Harrison Ford puts Spotlight on Protecting Species

7/14/2002

Ford Stars in Conservation International Public Service Announcement

Washington, DC - Comparing the human heart to the Earth's most vital biological regions, actor and conservationist Harrison Ford explains how biodiversity is essential for a healthy planet in a public service ad campaign launched today by Conservation International (CI).

"The human heart. Just over one percent of your body weight, but critical to your survival. Our Earth has places, just over one percent of its surface, which are critical to our survival," says Ford in the PSA. "They're called biodiversity hotspots, and Conservation International is fighting to protect them before they disappear forever. These hotspots are home to over 60 percent of the world's species. Plants and animals that provide food and medicine that clean our air and water. That keep our planet alive."

The 25 biodiversity hotspots cover just 1.4 percent of the Earth's land surface, yet claim more than 60 percent of total terrestrial species diversity. Under extreme threat, many hotspots have lost more than 90 percent of their original natural habitat. CI is a global, field-based environmental group that works to protect biological diversity. By working through local and international partnerships, CI uses a strategic, scientific approach targeting the biodiversity hotspots, tropical wilderness areas and key marine ecosystems.

"Conservation International's message is positive, and while I think people need to understand the urgency of species extinctions, they also need to see that there is a solution that they can help support," said Ford.

Harrison Ford has served on Conservation International's Board of Directors for more than 10 years and has actively participated in the strategic design and growth of the organization. Ford has been honored with a number of environmental awards including, most recently, the 2002 Global Environmental Citizen Award bestowed by the Harvard Medical School.

"Harrison Ford is a dedicated conservationist who understands the issues and has helped CI evolve into the strong organization we have today," said Peter Seligmann, CI's chairman and CEO. "Helping people understand the urgency and importance of biodiversity conservation is another tremendous contribution he is making for this cause."

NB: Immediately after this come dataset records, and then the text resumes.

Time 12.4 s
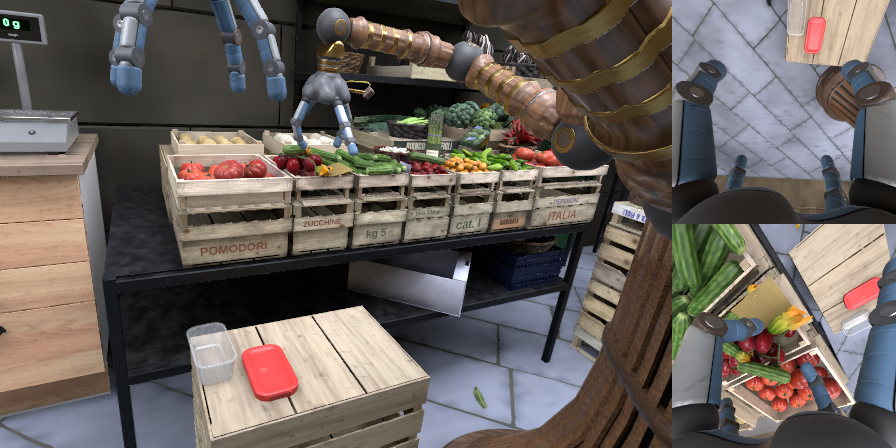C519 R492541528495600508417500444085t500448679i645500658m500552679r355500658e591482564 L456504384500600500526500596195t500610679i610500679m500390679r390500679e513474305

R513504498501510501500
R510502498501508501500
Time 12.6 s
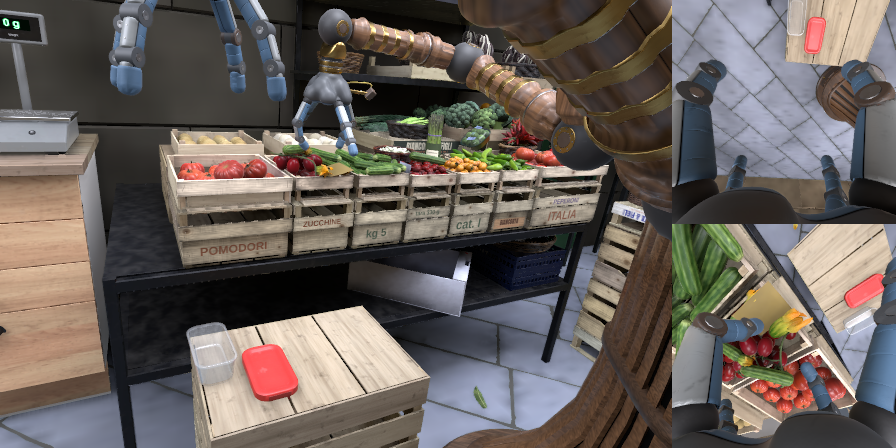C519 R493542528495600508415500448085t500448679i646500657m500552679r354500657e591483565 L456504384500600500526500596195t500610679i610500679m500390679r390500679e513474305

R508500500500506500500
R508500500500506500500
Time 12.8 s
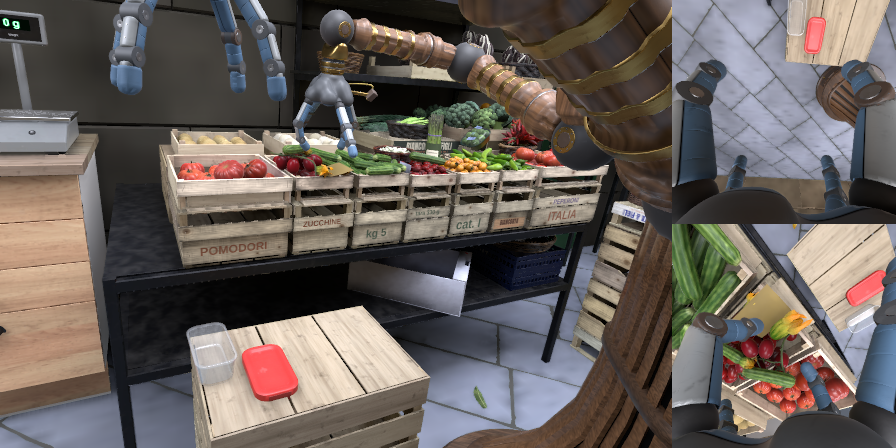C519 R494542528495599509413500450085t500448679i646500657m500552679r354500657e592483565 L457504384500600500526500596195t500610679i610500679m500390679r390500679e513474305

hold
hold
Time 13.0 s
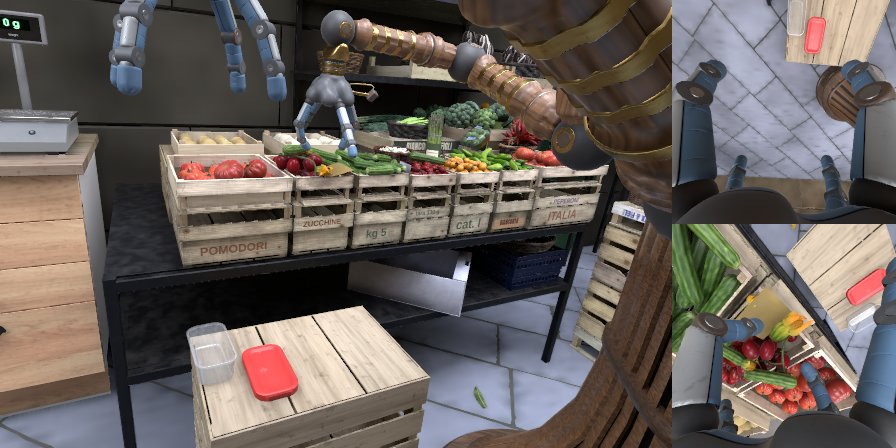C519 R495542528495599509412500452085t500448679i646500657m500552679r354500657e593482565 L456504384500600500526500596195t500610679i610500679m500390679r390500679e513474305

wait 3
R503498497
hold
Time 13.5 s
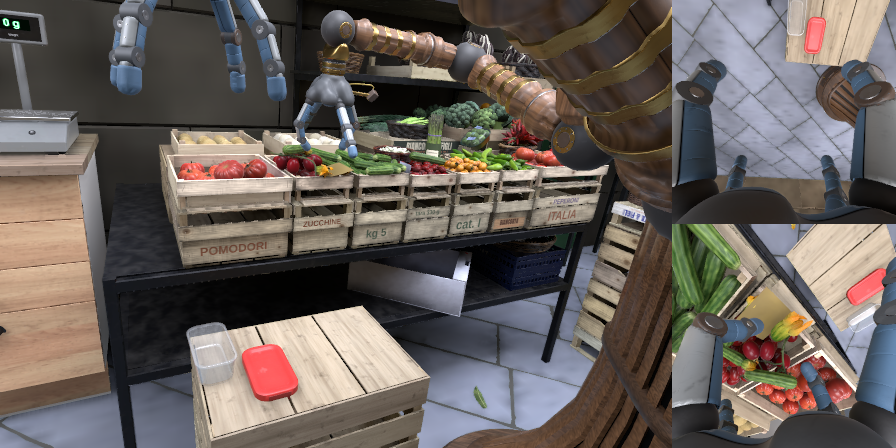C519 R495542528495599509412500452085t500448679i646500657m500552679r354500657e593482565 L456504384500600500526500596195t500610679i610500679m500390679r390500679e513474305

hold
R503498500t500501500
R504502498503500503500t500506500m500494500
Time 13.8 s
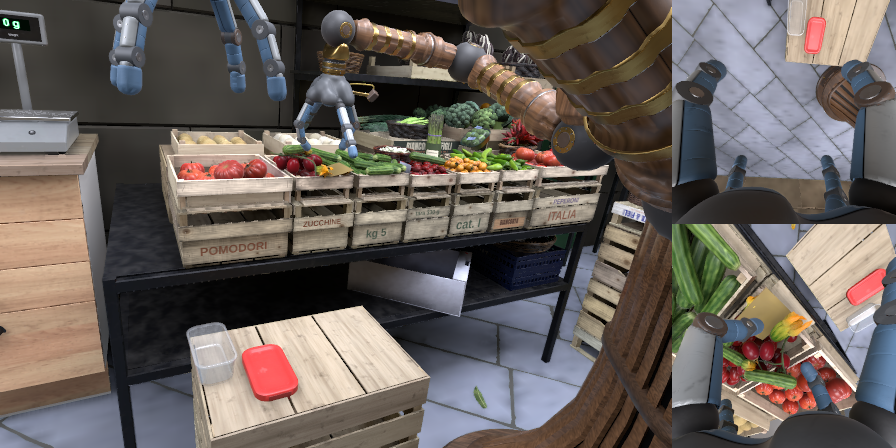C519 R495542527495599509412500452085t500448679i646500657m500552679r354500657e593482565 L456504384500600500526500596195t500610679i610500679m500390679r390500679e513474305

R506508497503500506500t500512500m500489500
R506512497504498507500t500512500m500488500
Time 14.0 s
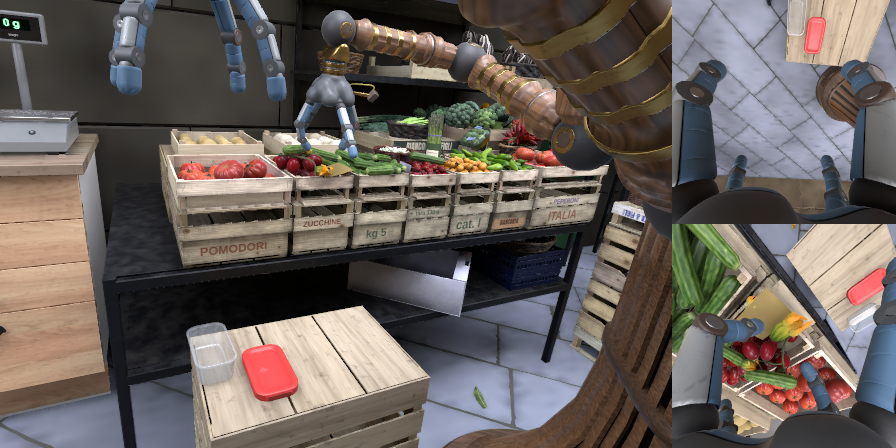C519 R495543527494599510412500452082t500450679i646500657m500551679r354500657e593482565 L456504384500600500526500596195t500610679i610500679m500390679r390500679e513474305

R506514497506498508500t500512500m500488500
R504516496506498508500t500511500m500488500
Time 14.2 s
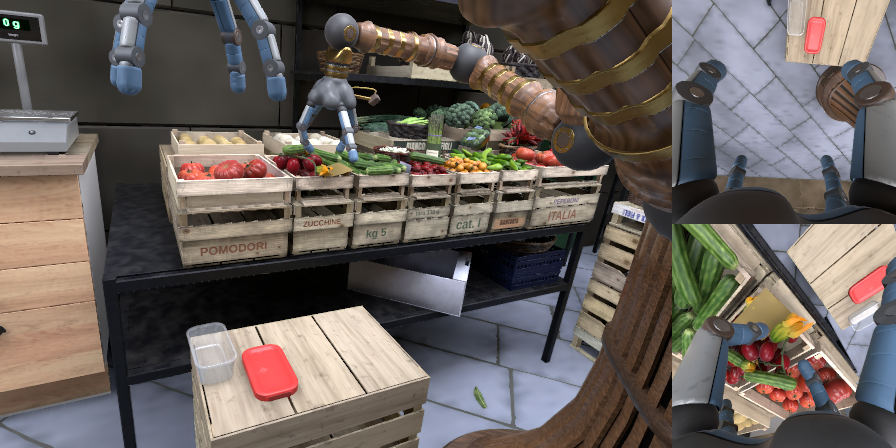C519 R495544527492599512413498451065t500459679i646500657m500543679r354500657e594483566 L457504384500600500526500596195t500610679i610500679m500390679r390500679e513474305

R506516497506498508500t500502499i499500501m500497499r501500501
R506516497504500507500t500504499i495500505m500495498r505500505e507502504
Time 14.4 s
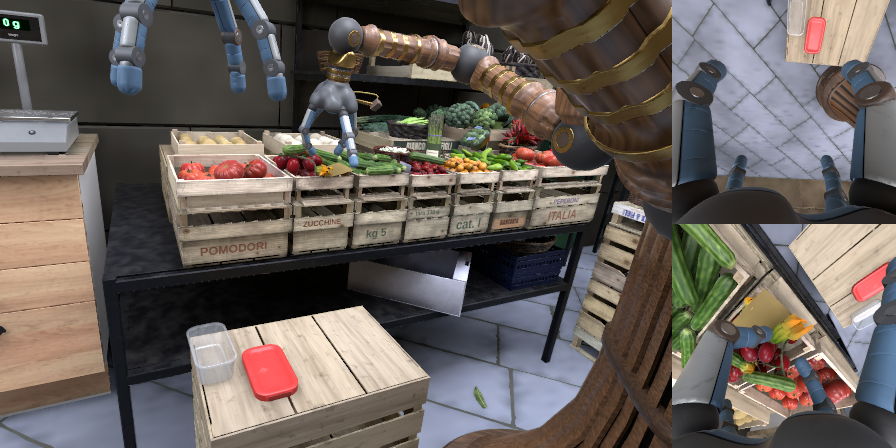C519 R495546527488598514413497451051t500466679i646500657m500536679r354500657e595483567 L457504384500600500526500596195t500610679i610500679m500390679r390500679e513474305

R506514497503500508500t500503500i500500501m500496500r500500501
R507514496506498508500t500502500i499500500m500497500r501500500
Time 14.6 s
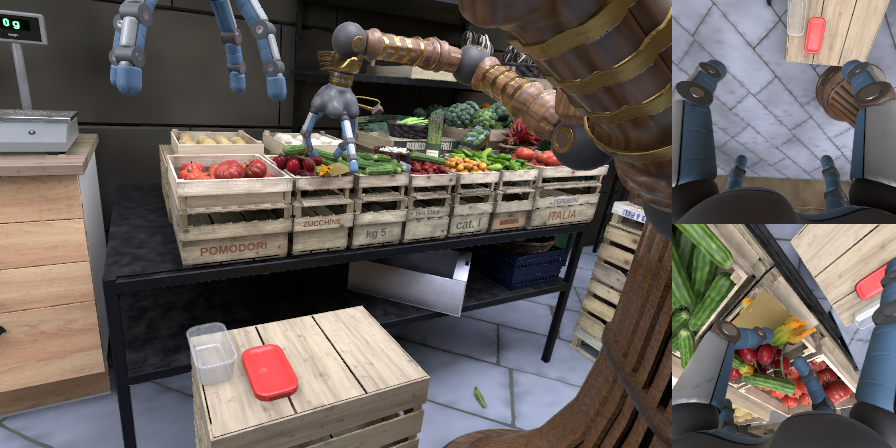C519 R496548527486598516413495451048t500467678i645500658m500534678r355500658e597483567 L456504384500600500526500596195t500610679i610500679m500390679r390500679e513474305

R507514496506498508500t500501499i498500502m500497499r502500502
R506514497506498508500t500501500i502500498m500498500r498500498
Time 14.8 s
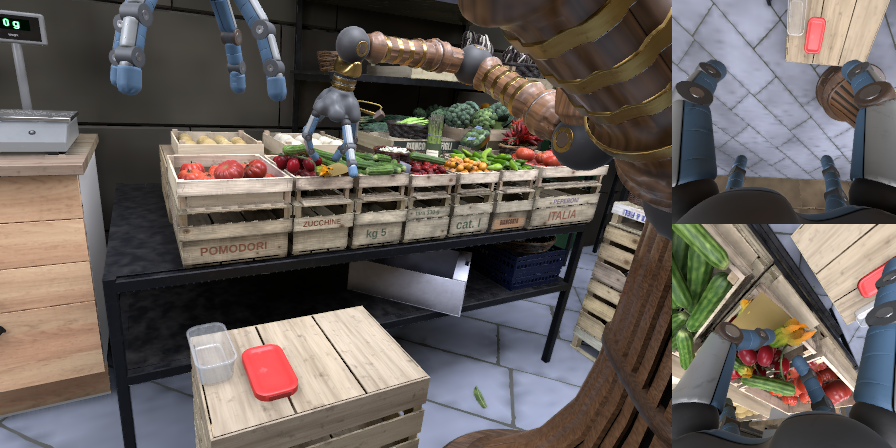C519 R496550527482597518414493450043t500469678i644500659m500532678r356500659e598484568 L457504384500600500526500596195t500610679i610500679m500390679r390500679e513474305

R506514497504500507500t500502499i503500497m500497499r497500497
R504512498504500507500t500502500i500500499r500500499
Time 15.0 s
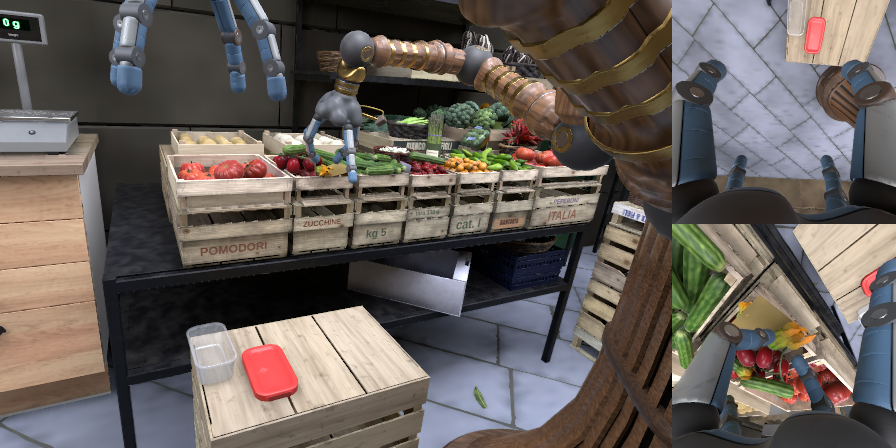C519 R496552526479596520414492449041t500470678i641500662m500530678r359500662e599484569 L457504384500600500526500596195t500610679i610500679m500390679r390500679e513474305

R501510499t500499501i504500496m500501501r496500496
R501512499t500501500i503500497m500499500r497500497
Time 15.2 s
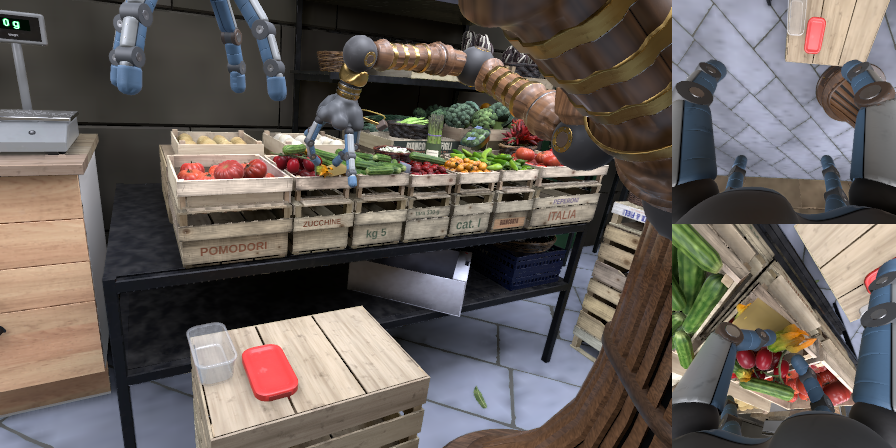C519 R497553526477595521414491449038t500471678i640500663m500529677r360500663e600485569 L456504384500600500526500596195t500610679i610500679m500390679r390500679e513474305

New York based Green Team Advertising, led by President and Creative Director Hugh Hough, contributed its services to create the PSA. Companies that contributed production services included: video editing by Go Robot! and Rhinoceros Editorial; computer animation by Turbulence Effects; and camera equipment by Broadcast Video Rentals, LTC. The broadcast PSA was completely shot with HDTV technology and incorporates some of the latest advances in animation design.

Conservation International is a certified 501(c)(3) non-profit organization. The PSA campaign is part of the organization's communications strategy to broaden the public's understanding of the importance of global biodiversity.

The print and broadcast PSAs can be viewed online at www.conservation.org. Media representatives who would like broadcast or print versions of the PSA to review should call Jason Anderson at (202) 912-1464.

The full PSA script is as follows:

"The human heart. Just over one percent of your body weight, but critical to your survival. Our Earth has places, just over one percent of its surface, which are critical to our survival. They're called biodiversity hotspots, and Conservation International is fighting to protect them before they disappear forever.

These hotspots are home to over 60 percent of the world's species. Plants and animals that provide food and medicine; that clean our air and water; that keep our planet alive.

Conservation International is a hands-on, get-it-done organization. We involve science, business, governments and local people to get results. Conservation International has helped save millions of acres and hundreds of species. It's working.